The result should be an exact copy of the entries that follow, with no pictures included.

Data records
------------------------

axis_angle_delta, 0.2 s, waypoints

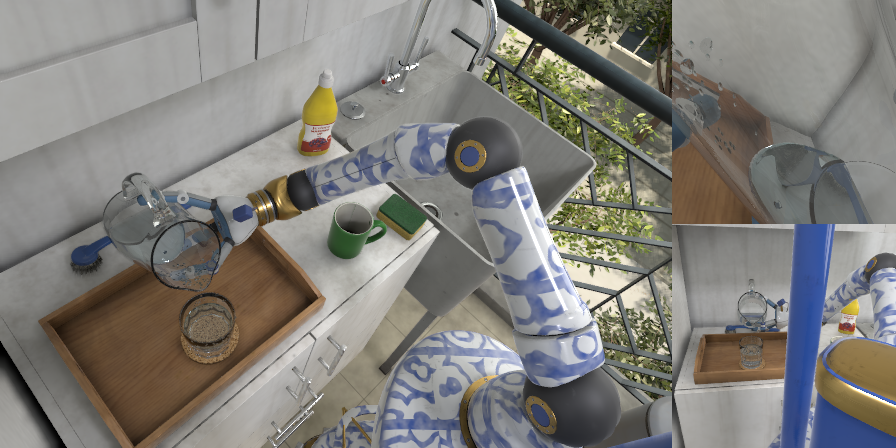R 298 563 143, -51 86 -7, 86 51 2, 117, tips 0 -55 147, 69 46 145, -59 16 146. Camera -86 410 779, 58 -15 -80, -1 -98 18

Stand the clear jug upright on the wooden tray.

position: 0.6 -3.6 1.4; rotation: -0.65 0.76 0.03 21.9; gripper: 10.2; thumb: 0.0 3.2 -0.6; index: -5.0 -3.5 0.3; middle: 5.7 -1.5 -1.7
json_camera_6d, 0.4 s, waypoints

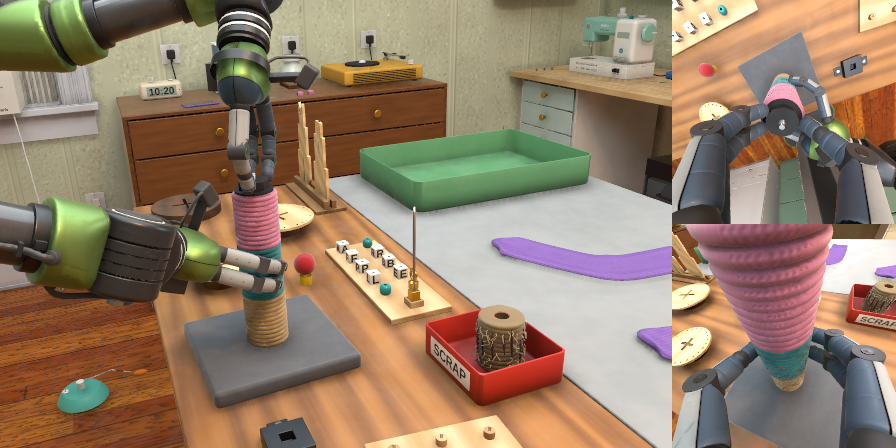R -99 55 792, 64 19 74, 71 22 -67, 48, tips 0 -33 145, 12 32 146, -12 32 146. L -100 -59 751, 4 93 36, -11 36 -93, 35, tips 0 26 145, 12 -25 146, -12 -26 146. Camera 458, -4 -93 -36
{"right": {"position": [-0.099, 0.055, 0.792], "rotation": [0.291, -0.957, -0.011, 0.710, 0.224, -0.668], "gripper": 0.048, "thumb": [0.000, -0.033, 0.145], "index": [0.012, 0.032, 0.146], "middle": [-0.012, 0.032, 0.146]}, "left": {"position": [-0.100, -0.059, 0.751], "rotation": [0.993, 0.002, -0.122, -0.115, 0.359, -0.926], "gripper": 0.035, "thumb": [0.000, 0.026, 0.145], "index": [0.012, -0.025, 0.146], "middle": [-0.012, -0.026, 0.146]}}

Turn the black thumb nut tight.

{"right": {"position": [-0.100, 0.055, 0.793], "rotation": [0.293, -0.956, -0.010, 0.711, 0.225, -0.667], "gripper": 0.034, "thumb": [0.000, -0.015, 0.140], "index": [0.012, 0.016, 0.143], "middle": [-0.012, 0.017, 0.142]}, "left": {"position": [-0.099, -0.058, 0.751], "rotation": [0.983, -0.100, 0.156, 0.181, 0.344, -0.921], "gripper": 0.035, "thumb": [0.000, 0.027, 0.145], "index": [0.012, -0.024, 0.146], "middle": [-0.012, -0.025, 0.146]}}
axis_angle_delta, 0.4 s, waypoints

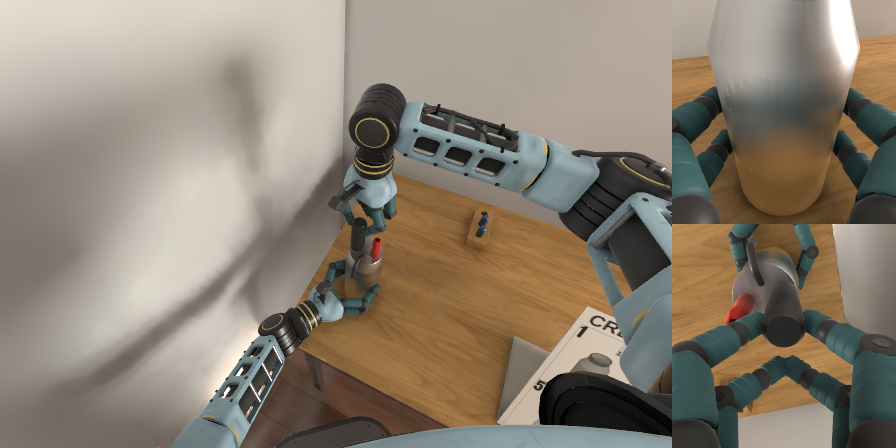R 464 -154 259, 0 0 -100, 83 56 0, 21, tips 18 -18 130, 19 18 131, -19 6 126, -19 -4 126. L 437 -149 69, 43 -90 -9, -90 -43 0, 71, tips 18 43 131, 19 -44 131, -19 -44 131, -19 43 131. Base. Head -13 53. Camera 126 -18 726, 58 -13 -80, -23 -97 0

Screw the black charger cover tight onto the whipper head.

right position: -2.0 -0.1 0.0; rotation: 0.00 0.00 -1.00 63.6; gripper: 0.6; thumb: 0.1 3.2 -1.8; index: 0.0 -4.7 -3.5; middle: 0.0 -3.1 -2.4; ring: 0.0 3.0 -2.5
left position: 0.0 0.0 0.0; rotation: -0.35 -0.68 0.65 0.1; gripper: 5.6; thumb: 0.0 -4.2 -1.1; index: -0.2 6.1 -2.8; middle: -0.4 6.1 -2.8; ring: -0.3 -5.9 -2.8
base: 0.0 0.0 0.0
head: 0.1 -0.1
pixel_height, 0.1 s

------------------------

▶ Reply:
axis_angle_delta, 0.2 s, waypoints

R 298 563 143, -51 86 -7, 86 51 2, 117, tips 0 -55 147, 69 46 145, -59 16 146. Camera -86 410 779, 58 -15 -80, -1 -98 18

Stand the clear jug upright on the wooden tray.

position: 0.6 -3.6 1.4; rotation: -0.65 0.76 0.03 21.9; gripper: 10.2; thumb: 0.0 3.2 -0.6; index: -5.0 -3.5 0.3; middle: 5.7 -1.5 -1.7
json_camera_6d, 0.4 s, waypoints

R -99 55 792, 64 19 74, 71 22 -67, 48, tips 0 -33 145, 12 32 146, -12 32 146. L -100 -59 751, 4 93 36, -11 36 -93, 35, tips 0 26 145, 12 -25 146, -12 -26 146. Camera 458, -4 -93 -36
{"right": {"position": [-0.099, 0.055, 0.792], "rotation": [0.291, -0.957, -0.011, 0.710, 0.224, -0.668], "gripper": 0.048, "thumb": [0.000, -0.033, 0.145], "index": [0.012, 0.032, 0.146], "middle": [-0.012, 0.032, 0.146]}, "left": {"position": [-0.100, -0.059, 0.751], "rotation": [0.993, 0.002, -0.122, -0.115, 0.359, -0.926], "gripper": 0.035, "thumb": [0.000, 0.026, 0.145], "index": [0.012, -0.025, 0.146], "middle": [-0.012, -0.026, 0.146]}}

Turn the black thumb nut tight.

{"right": {"position": [-0.100, 0.055, 0.793], "rotation": [0.293, -0.956, -0.010, 0.711, 0.225, -0.667], "gripper": 0.034, "thumb": [0.000, -0.015, 0.140], "index": [0.012, 0.016, 0.143], "middle": [-0.012, 0.017, 0.142]}, "left": {"position": [-0.099, -0.058, 0.751], "rotation": [0.983, -0.100, 0.156, 0.181, 0.344, -0.921], "gripper": 0.035, "thumb": [0.000, 0.027, 0.145], "index": [0.012, -0.024, 0.146], "middle": [-0.012, -0.025, 0.146]}}
axis_angle_delta, 0.4 s, waypoints

R 464 -154 259, 0 0 -100, 83 56 0, 21, tips 18 -18 130, 19 18 131, -19 6 126, -19 -4 126. L 437 -149 69, 43 -90 -9, -90 -43 0, 71, tips 18 43 131, 19 -44 131, -19 -44 131, -19 43 131. Base. Head -13 53. Camera 126 -18 726, 58 -13 -80, -23 -97 0

Screw the black charger cover tight onto the whipper head.

right position: -2.0 -0.1 0.0; rotation: 0.00 0.00 -1.00 63.6; gripper: 0.6; thumb: 0.1 3.2 -1.8; index: 0.0 -4.7 -3.5; middle: 0.0 -3.1 -2.4; ring: 0.0 3.0 -2.5
left position: 0.0 0.0 0.0; rotation: -0.35 -0.68 0.65 0.1; gripper: 5.6; thumb: 0.0 -4.2 -1.1; index: -0.2 6.1 -2.8; middle: -0.4 6.1 -2.8; ring: -0.3 -5.9 -2.8
base: 0.0 0.0 0.0
head: 0.1 -0.1
pixel_height, 0.1 s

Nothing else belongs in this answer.